A ransomware hack has blocked a critical logistics tool for Denmark’s largest railway company. DSB is the leading Danish railway operating company. The company was the victim of an impressive cyber attack on October 29, 2022. It cripple the country’s entire railway network for several hours. This is the first time a hack has blocked all travel nationwide.
No known cyber criminal groups have come forward, so it is not known who was responsible for the attack. The Danish company confirmed that it was a criminal attack. The railway network resumed its rhythm at the end of the day. But the flaw is now clearly visible to all hackers.
Railways on cybercrime’s radar
The consequences of this attack in Denmark are still unprecedented. But this is not the first time a railway company has fallen victim to a cyber attack. Train display systems were hacked in Italy last March, while the ticketing system in the UK was crippled by ransomware a year ago. Belarusian hacktivists also blocked the national rail network earlier this year, when the Minsk regime was transporting weapons to help Russia attack the Ukrainian capital Kiev.
Hundreds of thousands of impacted users and high media visibility are two arguments that make railroad companies a prime target for hackers. The United States has taken the lead this month. The Transportation Security Administration (TSA), the authority in charge of transportation security, has issued a new directive to strengthen the cyber protection of the railway network.
A Software Supply Chain intrusion
A security incident at Supeo, a Danish firm that provides enterprise asset management solutions to railroads, infrastructure operators, and public transportation agencies, resulted in the incident. The company chose to shut down its systems as a result of the ransomware incident, which led to train delays. As a result, train drivers’ software stopped working.

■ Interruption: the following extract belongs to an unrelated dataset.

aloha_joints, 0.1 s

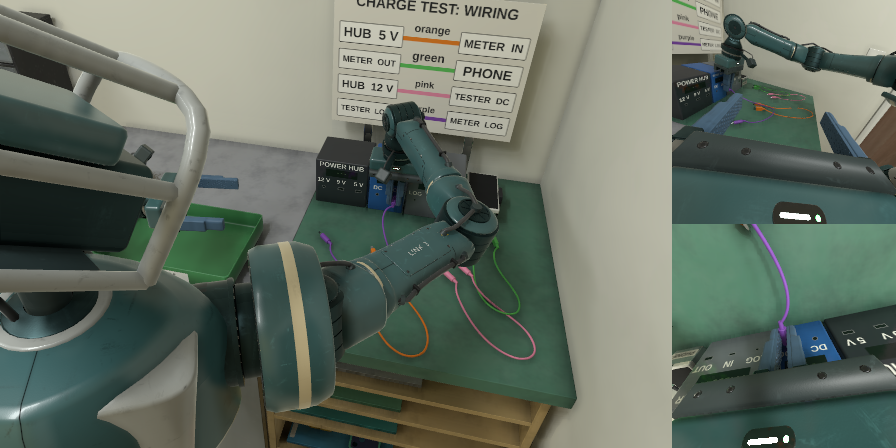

Supeo provides a smartphone application. It gives train drivers critical operational information. Speed limits and railroad maintenance details for example. Carsten Dam Sonderbo-Jacobsen, DSB’s chief of security, declared that “We were contacted by our subcontractor who told us that their testing environment had been compromised by criminal hackers.”
The cyber attack did not target DSB computer network, but they in fine suffered from the consequences of it with the supply chain infection. Supply chain software vulnerabilities are more and more targeted by cybercriminal and state-sponsored adversaries. Software suppliers must implement supply-chain cybersecurity best practices to ensure the resilience of their product and their own customer.